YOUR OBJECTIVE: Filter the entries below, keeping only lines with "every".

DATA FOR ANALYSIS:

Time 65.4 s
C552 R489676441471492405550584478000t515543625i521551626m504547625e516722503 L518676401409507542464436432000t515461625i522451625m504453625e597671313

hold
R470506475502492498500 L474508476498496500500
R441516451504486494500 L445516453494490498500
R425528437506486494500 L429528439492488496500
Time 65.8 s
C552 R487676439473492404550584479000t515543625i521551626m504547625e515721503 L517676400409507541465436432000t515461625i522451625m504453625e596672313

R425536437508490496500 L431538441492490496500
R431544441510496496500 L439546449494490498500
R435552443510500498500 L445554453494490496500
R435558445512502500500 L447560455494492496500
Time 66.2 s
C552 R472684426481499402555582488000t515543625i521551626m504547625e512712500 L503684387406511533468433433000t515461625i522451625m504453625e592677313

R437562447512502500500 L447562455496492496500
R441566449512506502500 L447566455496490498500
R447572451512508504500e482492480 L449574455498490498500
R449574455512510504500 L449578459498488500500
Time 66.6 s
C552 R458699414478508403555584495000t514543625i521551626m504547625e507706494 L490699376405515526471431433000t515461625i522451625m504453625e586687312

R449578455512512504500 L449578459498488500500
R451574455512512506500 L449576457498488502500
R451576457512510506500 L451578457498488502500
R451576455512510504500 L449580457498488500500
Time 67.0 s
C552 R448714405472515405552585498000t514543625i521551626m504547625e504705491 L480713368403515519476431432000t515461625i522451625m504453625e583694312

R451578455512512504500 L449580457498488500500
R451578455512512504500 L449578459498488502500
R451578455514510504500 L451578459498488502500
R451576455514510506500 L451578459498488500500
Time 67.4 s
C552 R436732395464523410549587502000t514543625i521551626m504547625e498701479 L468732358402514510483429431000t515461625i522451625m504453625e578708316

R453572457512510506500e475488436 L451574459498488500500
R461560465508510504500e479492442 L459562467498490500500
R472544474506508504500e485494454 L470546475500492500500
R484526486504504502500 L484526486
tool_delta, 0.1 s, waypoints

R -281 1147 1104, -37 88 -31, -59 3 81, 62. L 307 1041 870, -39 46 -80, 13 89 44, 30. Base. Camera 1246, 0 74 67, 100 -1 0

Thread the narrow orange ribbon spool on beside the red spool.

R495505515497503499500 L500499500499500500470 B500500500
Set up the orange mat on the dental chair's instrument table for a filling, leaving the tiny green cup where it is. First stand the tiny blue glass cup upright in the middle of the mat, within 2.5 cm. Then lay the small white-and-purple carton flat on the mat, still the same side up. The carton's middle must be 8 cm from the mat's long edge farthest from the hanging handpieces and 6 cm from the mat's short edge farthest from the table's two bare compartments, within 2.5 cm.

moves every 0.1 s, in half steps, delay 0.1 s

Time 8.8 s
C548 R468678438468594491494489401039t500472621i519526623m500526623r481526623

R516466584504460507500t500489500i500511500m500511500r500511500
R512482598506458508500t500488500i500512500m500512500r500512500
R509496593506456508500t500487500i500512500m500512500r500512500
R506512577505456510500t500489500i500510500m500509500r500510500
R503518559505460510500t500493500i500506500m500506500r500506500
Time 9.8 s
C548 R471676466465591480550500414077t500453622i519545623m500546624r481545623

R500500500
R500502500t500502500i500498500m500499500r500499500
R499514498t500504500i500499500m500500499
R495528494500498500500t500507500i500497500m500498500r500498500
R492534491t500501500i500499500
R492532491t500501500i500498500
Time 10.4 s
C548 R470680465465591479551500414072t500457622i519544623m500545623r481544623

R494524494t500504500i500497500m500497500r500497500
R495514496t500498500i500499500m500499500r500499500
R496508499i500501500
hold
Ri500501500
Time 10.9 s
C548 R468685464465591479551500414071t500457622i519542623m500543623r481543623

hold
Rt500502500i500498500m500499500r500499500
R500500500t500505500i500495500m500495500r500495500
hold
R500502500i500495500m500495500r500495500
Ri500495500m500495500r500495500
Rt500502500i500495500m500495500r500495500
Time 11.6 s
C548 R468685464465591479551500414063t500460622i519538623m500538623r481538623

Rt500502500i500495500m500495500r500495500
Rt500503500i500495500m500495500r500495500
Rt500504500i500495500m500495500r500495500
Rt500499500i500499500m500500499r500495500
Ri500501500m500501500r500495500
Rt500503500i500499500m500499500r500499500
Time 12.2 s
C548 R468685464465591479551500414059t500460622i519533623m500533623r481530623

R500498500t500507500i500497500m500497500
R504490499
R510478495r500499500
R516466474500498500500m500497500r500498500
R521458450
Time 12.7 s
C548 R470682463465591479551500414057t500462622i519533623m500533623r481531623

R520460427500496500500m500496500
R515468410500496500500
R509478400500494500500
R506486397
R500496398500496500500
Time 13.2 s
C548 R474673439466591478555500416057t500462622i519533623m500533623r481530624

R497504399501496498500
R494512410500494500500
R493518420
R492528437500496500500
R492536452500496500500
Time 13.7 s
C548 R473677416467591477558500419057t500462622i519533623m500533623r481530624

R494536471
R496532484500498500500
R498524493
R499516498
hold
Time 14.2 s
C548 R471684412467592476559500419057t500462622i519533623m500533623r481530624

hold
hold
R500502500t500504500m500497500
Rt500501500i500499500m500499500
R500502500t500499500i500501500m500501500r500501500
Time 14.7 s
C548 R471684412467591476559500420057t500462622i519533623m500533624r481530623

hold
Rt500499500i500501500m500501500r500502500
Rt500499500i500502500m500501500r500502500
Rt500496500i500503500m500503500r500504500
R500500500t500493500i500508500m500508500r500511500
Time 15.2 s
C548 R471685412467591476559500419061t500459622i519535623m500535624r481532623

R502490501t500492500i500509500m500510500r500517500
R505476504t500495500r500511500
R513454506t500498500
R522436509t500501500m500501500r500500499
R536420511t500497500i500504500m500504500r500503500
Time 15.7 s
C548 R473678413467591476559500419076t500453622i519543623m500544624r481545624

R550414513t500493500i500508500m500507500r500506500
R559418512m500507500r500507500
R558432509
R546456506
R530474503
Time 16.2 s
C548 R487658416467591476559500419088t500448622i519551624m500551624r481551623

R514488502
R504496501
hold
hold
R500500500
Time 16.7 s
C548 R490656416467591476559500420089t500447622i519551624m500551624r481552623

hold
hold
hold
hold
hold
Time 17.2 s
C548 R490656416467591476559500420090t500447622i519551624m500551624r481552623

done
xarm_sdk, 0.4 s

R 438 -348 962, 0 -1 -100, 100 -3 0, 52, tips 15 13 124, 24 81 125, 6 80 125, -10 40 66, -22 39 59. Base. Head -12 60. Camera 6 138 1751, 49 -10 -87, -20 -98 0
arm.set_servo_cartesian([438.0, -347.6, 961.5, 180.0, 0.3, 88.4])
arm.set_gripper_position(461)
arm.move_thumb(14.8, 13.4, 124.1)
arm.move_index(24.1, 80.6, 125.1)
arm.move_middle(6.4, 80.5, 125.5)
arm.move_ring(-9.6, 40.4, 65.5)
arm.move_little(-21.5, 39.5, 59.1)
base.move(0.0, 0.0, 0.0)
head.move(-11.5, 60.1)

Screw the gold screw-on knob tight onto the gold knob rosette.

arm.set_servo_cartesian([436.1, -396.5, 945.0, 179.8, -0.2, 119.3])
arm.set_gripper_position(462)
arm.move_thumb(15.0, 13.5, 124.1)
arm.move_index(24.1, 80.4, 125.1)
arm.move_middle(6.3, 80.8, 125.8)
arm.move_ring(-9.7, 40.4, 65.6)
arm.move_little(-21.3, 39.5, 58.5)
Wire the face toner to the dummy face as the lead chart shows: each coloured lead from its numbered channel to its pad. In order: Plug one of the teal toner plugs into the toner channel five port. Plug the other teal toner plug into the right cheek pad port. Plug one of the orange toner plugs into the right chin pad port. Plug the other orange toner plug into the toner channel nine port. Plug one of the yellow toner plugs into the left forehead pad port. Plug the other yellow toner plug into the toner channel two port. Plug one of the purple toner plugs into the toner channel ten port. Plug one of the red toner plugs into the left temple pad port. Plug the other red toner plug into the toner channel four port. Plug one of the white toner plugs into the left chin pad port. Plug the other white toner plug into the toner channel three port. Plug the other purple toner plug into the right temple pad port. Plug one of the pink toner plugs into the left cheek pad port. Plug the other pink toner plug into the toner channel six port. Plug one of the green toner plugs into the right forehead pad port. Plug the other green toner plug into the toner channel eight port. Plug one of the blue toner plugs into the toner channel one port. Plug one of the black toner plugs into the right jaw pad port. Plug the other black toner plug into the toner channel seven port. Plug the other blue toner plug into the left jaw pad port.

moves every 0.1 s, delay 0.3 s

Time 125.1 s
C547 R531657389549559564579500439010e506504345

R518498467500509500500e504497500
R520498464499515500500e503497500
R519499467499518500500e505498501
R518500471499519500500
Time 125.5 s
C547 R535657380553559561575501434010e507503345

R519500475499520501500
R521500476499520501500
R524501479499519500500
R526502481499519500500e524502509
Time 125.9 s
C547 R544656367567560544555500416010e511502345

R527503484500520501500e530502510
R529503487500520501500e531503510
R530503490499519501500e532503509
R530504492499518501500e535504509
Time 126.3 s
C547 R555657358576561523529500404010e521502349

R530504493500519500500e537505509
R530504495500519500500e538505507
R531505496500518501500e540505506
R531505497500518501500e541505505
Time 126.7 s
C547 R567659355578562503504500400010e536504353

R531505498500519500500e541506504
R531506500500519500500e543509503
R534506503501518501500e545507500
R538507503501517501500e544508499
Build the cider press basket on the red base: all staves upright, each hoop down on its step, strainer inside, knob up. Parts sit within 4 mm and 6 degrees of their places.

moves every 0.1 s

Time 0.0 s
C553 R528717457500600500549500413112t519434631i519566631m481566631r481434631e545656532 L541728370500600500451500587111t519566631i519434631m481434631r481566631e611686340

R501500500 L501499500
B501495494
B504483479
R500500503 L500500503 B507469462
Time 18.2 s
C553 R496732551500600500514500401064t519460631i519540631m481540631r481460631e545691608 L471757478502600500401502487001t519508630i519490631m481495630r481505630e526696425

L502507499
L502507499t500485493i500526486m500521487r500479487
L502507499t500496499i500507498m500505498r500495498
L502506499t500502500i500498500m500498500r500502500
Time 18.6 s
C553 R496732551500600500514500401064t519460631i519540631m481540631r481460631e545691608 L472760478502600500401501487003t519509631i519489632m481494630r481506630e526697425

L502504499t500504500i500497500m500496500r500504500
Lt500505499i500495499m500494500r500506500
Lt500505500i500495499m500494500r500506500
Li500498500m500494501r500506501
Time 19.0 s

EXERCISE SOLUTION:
moves every 0.1 s, in half steps, delay 0.1 s
moves every 0.1 s, delay 0.3 s
moves every 0.1 s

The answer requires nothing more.